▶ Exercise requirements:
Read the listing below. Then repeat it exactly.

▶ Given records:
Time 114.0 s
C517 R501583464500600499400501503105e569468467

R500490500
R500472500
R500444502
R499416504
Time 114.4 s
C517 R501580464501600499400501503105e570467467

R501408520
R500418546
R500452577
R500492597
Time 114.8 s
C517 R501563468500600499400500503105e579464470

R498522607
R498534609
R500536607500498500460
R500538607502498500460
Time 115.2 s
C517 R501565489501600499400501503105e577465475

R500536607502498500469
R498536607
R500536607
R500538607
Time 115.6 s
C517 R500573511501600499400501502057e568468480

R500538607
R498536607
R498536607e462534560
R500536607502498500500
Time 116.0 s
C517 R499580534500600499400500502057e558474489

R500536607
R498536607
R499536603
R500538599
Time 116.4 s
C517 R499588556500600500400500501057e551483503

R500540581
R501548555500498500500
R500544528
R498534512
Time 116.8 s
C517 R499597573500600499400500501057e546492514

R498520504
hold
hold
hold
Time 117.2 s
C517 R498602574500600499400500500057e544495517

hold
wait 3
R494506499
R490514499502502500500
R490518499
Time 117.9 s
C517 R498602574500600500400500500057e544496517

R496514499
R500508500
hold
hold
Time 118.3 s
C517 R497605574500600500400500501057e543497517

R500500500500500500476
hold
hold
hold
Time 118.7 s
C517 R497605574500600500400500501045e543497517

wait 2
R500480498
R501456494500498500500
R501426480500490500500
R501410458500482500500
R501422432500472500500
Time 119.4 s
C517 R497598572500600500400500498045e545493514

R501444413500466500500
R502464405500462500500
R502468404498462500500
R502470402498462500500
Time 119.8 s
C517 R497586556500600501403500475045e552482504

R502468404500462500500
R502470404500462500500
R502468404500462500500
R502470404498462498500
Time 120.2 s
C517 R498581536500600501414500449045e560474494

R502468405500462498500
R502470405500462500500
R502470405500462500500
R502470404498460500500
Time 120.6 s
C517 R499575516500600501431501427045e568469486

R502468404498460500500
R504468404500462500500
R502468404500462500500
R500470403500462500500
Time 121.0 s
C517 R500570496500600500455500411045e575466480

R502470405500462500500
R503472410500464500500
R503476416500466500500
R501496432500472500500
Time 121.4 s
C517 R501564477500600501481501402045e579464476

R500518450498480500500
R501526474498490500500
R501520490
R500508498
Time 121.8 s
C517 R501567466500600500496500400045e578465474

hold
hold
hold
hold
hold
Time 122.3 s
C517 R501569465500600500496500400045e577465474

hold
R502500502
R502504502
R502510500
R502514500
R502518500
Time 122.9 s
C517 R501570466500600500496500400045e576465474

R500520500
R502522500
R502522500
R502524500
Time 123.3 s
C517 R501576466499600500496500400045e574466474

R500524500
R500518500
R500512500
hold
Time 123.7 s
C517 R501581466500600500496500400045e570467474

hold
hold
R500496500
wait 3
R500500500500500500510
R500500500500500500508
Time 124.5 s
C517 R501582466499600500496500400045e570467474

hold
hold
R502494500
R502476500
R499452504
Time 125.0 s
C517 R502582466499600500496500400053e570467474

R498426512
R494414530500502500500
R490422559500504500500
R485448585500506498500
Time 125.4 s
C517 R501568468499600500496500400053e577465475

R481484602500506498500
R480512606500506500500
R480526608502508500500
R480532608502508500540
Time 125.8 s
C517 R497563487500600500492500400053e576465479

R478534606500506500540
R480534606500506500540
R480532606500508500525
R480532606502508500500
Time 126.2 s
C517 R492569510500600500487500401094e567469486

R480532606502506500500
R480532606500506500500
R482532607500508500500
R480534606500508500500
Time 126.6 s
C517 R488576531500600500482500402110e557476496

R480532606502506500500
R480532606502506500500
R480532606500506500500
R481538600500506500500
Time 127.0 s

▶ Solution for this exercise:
Time 114.0 s
C517 R501583464500600499400501503105e569468467

R500490500
R500472500
R500444502
R499416504
Time 114.4 s
C517 R501580464501600499400501503105e570467467

R501408520
R500418546
R500452577
R500492597
Time 114.8 s
C517 R501563468500600499400500503105e579464470

R498522607
R498534609
R500536607500498500460
R500538607502498500460
Time 115.2 s
C517 R501565489501600499400501503105e577465475

R500536607502498500469
R498536607
R500536607
R500538607
Time 115.6 s
C517 R500573511501600499400501502057e568468480

R500538607
R498536607
R498536607e462534560
R500536607502498500500
Time 116.0 s
C517 R499580534500600499400500502057e558474489

R500536607
R498536607
R499536603
R500538599
Time 116.4 s
C517 R499588556500600500400500501057e551483503

R500540581
R501548555500498500500
R500544528
R498534512
Time 116.8 s
C517 R499597573500600499400500501057e546492514

R498520504
hold
hold
hold
Time 117.2 s
C517 R498602574500600499400500500057e544495517

hold
wait 3
R494506499
R490514499502502500500
R490518499
Time 117.9 s
C517 R498602574500600500400500500057e544496517

R496514499
R500508500
hold
hold
Time 118.3 s
C517 R497605574500600500400500501057e543497517

R500500500500500500476
hold
hold
hold
Time 118.7 s
C517 R497605574500600500400500501045e543497517

wait 2
R500480498
R501456494500498500500
R501426480500490500500
R501410458500482500500
R501422432500472500500
Time 119.4 s
C517 R497598572500600500400500498045e545493514

R501444413500466500500
R502464405500462500500
R502468404498462500500
R502470402498462500500
Time 119.8 s
C517 R497586556500600501403500475045e552482504

R502468404500462500500
R502470404500462500500
R502468404500462500500
R502470404498462498500
Time 120.2 s
C517 R498581536500600501414500449045e560474494

R502468405500462498500
R502470405500462500500
R502470405500462500500
R502470404498460500500
Time 120.6 s
C517 R499575516500600501431501427045e568469486

R502468404498460500500
R504468404500462500500
R502468404500462500500
R500470403500462500500
Time 121.0 s
C517 R500570496500600500455500411045e575466480

R502470405500462500500
R503472410500464500500
R503476416500466500500
R501496432500472500500
Time 121.4 s
C517 R501564477500600501481501402045e579464476

R500518450498480500500
R501526474498490500500
R501520490
R500508498
Time 121.8 s
C517 R501567466500600500496500400045e578465474

hold
hold
hold
hold
hold
Time 122.3 s
C517 R501569465500600500496500400045e577465474

hold
R502500502
R502504502
R502510500
R502514500
R502518500
Time 122.9 s
C517 R501570466500600500496500400045e576465474

R500520500
R502522500
R502522500
R502524500
Time 123.3 s
C517 R501576466499600500496500400045e574466474

R500524500
R500518500
R500512500
hold
Time 123.7 s
C517 R501581466500600500496500400045e570467474

hold
hold
R500496500
wait 3
R500500500500500500510
R500500500500500500508
Time 124.5 s
C517 R501582466499600500496500400045e570467474

hold
hold
R502494500
R502476500
R499452504
Time 125.0 s
C517 R502582466499600500496500400053e570467474

R498426512
R494414530500502500500
R490422559500504500500
R485448585500506498500
Time 125.4 s
C517 R501568468499600500496500400053e577465475

R481484602500506498500
R480512606500506500500
R480526608502508500500
R480532608502508500540
Time 125.8 s
C517 R497563487500600500492500400053e576465479

R478534606500506500540
R480534606500506500540
R480532606500508500525
R480532606502508500500
Time 126.2 s
C517 R492569510500600500487500401094e567469486

R480532606502506500500
R480532606500506500500
R482532607500508500500
R480534606500508500500
Time 126.6 s
C517 R488576531500600500482500402110e557476496

R480532606502506500500
R480532606502506500500
R480532606500506500500
R481538600500506500500
Time 127.0 s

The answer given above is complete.